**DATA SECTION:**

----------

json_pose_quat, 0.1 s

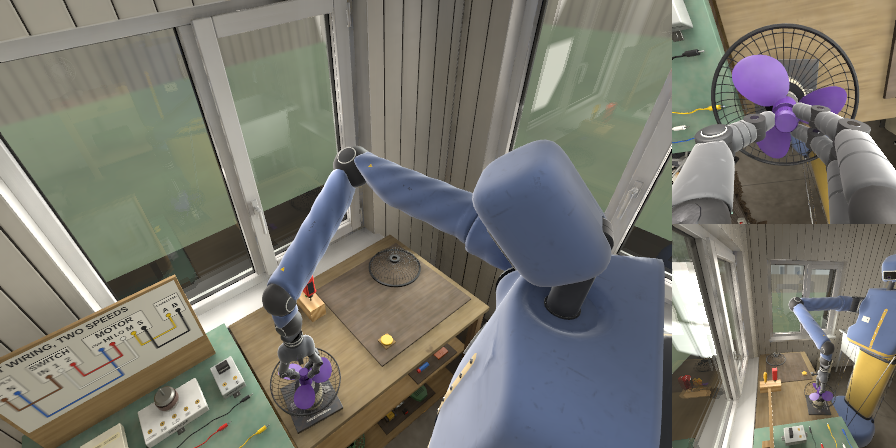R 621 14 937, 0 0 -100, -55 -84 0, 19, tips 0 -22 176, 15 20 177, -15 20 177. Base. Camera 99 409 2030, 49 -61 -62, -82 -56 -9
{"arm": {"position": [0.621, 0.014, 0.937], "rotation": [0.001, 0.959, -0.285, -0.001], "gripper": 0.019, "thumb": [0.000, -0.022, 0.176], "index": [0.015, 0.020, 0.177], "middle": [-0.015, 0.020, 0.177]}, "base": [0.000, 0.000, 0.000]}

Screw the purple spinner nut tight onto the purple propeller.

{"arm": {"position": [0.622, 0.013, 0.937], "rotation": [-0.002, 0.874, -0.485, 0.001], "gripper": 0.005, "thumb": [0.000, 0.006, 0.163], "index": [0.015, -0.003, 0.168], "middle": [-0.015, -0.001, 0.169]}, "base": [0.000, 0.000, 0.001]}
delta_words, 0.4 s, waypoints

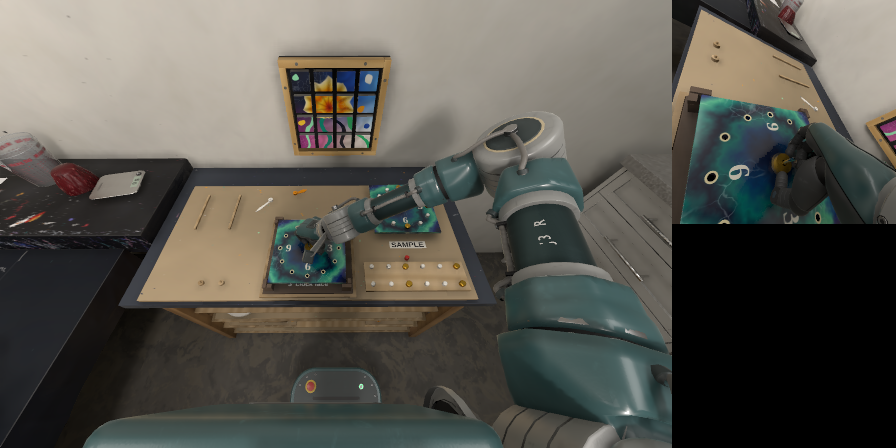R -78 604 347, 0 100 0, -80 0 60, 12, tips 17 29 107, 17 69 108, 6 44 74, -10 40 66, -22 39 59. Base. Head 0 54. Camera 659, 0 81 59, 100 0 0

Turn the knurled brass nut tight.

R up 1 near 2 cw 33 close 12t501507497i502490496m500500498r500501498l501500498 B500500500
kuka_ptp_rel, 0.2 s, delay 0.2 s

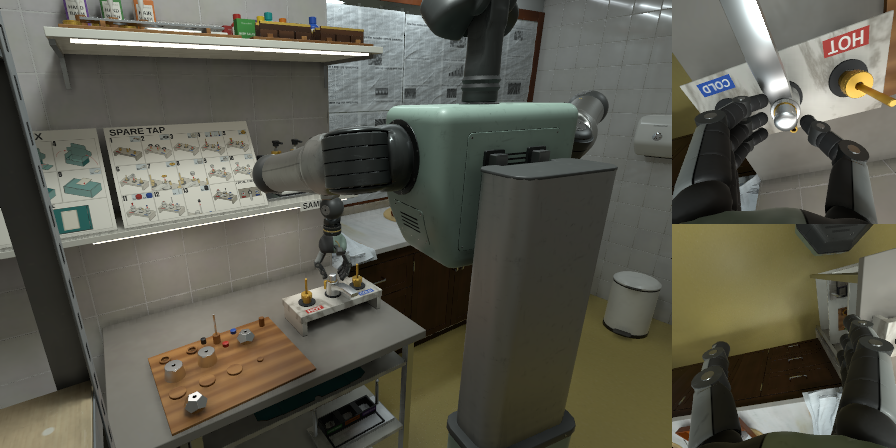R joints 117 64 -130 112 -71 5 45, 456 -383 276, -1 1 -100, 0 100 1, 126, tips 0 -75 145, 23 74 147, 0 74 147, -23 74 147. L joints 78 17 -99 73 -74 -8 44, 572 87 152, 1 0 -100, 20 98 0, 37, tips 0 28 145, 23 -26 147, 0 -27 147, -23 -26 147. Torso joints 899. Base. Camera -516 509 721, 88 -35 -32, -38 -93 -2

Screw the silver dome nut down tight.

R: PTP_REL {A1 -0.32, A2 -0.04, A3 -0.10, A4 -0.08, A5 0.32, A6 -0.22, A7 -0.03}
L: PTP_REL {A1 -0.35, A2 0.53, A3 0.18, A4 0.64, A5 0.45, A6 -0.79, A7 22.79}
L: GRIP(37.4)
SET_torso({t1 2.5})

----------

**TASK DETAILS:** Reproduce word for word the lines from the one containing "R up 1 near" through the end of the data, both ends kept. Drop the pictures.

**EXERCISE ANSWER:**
R up 1 near 2 cw 33 close 12t501507497i502490496m500500498r500501498l501500498 B500500500
kuka_ptp_rel, 0.2 s, delay 0.2 s

R joints 117 64 -130 112 -71 5 45, 456 -383 276, -1 1 -100, 0 100 1, 126, tips 0 -75 145, 23 74 147, 0 74 147, -23 74 147. L joints 78 17 -99 73 -74 -8 44, 572 87 152, 1 0 -100, 20 98 0, 37, tips 0 28 145, 23 -26 147, 0 -27 147, -23 -26 147. Torso joints 899. Base. Camera -516 509 721, 88 -35 -32, -38 -93 -2

Screw the silver dome nut down tight.

R: PTP_REL {A1 -0.32, A2 -0.04, A3 -0.10, A4 -0.08, A5 0.32, A6 -0.22, A7 -0.03}
L: PTP_REL {A1 -0.35, A2 0.53, A3 0.18, A4 0.64, A5 0.45, A6 -0.79, A7 22.79}
L: GRIP(37.4)
SET_torso({t1 2.5})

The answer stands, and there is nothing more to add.